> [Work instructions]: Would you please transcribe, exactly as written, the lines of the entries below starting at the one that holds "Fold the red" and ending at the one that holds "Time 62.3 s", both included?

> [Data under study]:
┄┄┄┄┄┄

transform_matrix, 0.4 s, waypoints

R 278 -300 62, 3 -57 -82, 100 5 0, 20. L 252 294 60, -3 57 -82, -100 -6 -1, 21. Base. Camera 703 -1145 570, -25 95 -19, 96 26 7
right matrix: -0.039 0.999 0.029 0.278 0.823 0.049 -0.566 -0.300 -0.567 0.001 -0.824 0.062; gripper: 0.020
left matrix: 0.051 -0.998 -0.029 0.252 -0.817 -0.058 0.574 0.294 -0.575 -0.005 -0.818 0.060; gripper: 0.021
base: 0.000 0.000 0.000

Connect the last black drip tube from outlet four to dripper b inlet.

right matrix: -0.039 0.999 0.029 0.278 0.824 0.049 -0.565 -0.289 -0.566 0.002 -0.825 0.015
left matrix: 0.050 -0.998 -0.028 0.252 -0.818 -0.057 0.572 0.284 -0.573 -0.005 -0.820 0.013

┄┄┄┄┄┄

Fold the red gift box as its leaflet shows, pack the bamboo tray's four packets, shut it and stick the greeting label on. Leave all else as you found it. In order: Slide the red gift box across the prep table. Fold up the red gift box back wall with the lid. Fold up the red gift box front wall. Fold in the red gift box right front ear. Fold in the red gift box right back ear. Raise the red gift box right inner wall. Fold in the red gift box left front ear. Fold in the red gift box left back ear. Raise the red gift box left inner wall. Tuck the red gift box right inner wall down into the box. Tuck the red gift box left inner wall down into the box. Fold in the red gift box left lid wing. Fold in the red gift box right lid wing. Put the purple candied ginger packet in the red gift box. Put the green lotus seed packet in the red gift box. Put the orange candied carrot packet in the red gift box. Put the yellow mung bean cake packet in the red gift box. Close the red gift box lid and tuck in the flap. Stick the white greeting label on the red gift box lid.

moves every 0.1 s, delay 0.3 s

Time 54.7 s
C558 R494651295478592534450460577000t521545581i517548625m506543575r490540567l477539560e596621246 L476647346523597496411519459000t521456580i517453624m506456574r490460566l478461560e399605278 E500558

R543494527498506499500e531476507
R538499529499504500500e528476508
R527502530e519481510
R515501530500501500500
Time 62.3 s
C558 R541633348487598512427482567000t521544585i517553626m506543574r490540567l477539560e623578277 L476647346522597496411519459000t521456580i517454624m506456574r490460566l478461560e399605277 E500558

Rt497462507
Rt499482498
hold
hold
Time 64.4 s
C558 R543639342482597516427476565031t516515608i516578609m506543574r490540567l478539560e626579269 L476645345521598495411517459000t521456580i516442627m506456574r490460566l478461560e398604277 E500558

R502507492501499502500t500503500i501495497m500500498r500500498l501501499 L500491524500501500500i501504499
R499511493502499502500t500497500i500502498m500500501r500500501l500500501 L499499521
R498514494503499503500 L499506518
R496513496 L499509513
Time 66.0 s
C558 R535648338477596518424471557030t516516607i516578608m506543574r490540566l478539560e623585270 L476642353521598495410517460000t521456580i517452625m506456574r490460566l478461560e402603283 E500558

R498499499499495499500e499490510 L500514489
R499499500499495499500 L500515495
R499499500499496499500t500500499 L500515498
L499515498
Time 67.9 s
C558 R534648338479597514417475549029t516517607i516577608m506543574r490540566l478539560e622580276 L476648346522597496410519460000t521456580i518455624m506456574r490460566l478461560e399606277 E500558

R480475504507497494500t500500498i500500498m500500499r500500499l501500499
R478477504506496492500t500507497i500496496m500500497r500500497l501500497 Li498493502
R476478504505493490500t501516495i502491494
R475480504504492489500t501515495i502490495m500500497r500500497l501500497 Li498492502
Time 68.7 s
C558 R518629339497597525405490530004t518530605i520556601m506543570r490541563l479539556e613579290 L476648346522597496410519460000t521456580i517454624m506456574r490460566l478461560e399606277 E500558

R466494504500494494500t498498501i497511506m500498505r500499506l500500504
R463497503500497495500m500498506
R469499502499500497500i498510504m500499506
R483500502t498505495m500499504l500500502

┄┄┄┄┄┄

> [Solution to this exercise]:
Fold the red gift box as its leaflet shows, pack the bamboo tray's four packets, shut it and stick the greeting label on. Leave all else as you found it. In order: Slide the red gift box across the prep table. Fold up the red gift box back wall with the lid. Fold up the red gift box front wall. Fold in the red gift box right front ear. Fold in the red gift box right back ear. Raise the red gift box right inner wall. Fold in the red gift box left front ear. Fold in the red gift box left back ear. Raise the red gift box left inner wall. Tuck the red gift box right inner wall down into the box. Tuck the red gift box left inner wall down into the box. Fold in the red gift box left lid wing. Fold in the red gift box right lid wing. Put the purple candied ginger packet in the red gift box. Put the green lotus seed packet in the red gift box. Put the orange candied carrot packet in the red gift box. Put the yellow mung bean cake packet in the red gift box. Close the red gift box lid and tuck in the flap. Stick the white greeting label on the red gift box lid.

moves every 0.1 s, delay 0.3 s

Time 54.7 s
C558 R494651295478592534450460577000t521545581i517548625m506543575r490540567l477539560e596621246 L476647346523597496411519459000t521456580i517453624m506456574r490460566l478461560e399605278 E500558

R543494527498506499500e531476507
R538499529499504500500e528476508
R527502530e519481510
R515501530500501500500
Time 62.3 s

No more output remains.